For the pre-training stage, we will loop over all the layers of the
network. For each layer we will use the compiled Theano function that
implements a SGD step towards optimizing the weights for reducing
the reconstruction cost of that layer. This function will be applied
to the training set for a fixed number of epochs given by
``pretraining_epochs``.
.. literalinclude:: ../code/SdA.py
:start-after: start-snippet-4
:end-before: end-snippet-4
The fine-tuning loop is very similar to the one in the :ref:`mlp`. The
only difference is that it uses the functions given by
``build_finetune_functions``.
Running the Code
++++++++++++++++
The user can run the code by calling:
.. code-block:: bash
python code/SdA.py
By default the code runs 15 pre-training epochs for each layer, with a batch
size of 1. The corruption levels are 0.1 for the first layer, 0.2 for the second,
and 0.3 for the third.
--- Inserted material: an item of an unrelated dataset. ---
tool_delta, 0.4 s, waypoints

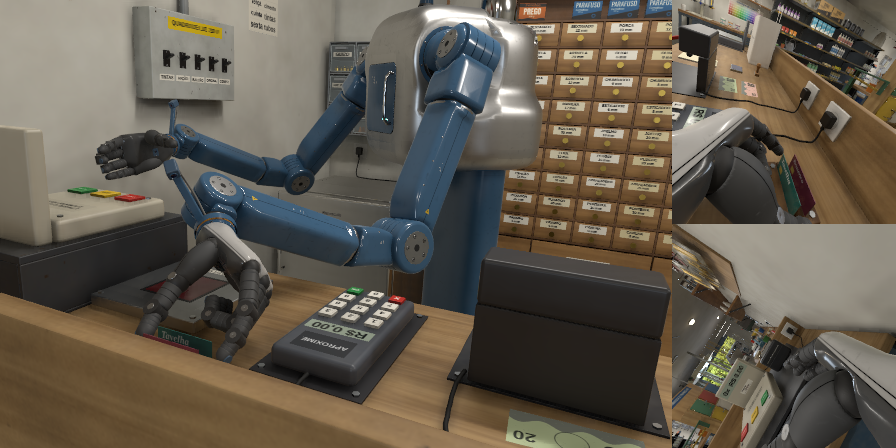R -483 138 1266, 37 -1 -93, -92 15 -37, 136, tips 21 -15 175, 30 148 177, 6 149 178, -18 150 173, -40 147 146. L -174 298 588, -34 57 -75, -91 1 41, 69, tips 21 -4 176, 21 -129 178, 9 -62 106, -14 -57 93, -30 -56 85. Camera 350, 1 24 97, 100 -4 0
The pretraining learning rate is 0.001 and
the finetuning learning rate is 0.1. Pre-training takes 585.01 minutes, with
an average of 13 minutes per epoch. Fine-tuning is completed after 36 epochs
in 444.2 minutes, with an average of 12.34 minutes per epoch. The final
validation score is 1.39% with a testing score of 1.3%.
These results were obtained on a machine with an Intel
Xeon E5430 @ 2.66GHz CPU, with a single-threaded GotoBLAS.
Tips and Tricks
+++++++++++++++
One way to improve the running time of your code (assuming you have
sufficient memory available), is to compute how the network, up to layer
:math:`k-1`, transforms your data. Namely, you start by training your first
layer dA. Once it is trained, you can compute the hidden units values for
every datapoint in your dataset and store this as a new dataset that you will
use to train the dA corresponding to layer 2. Once you have trained the dA for
layer 2, you compute, in a similar fashion, the dataset for layer 3 and so on.
You can see now, that at this point, the dAs are trained individually, and
they just provide (one to the other) a non-linear transformation of the input.
Once all dAs are trained, you can start fine-tuning the model.